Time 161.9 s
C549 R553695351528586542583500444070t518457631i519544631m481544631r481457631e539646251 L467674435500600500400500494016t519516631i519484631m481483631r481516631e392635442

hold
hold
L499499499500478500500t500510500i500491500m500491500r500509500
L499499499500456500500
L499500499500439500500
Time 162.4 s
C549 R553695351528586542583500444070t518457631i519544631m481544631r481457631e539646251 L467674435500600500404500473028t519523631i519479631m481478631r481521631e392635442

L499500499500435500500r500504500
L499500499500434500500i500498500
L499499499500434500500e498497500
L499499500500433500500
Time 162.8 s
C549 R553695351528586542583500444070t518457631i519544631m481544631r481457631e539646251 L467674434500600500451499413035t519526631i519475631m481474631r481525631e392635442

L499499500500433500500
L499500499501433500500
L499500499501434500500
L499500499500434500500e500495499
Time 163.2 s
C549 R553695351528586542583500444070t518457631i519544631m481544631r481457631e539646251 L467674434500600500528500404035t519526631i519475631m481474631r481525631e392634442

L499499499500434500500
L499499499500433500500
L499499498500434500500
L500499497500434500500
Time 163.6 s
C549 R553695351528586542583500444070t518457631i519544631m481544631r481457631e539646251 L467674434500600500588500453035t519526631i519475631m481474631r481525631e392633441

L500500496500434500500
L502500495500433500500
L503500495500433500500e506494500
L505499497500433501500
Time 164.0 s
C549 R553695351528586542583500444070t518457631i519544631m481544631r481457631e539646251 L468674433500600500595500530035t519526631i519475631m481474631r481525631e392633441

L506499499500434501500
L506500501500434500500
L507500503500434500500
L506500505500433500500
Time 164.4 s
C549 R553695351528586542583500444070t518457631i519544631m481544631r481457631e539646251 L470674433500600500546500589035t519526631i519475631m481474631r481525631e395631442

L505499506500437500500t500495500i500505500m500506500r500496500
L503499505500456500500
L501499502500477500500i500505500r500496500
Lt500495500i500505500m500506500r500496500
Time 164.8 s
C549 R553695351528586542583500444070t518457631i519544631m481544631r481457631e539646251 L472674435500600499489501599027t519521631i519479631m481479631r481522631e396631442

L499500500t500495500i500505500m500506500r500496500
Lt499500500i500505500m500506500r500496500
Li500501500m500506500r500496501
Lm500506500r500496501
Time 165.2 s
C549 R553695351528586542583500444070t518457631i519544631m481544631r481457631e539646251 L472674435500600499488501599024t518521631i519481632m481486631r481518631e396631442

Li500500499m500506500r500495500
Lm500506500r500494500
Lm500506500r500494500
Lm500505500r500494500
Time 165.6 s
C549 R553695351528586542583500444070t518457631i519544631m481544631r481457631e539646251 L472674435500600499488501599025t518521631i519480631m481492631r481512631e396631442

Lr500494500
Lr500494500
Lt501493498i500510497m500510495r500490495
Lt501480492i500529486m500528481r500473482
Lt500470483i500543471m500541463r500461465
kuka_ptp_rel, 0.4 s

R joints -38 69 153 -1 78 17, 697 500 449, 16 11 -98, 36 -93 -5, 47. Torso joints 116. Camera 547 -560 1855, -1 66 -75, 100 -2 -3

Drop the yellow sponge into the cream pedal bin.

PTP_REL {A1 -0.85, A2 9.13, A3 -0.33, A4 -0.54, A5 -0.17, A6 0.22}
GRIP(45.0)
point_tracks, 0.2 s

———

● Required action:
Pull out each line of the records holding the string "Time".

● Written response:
Time 161.9 s
Time 162.4 s
Time 162.8 s
Time 163.2 s
Time 163.6 s
Time 164.0 s
Time 164.4 s
Time 164.8 s
Time 165.2 s
Time 165.6 s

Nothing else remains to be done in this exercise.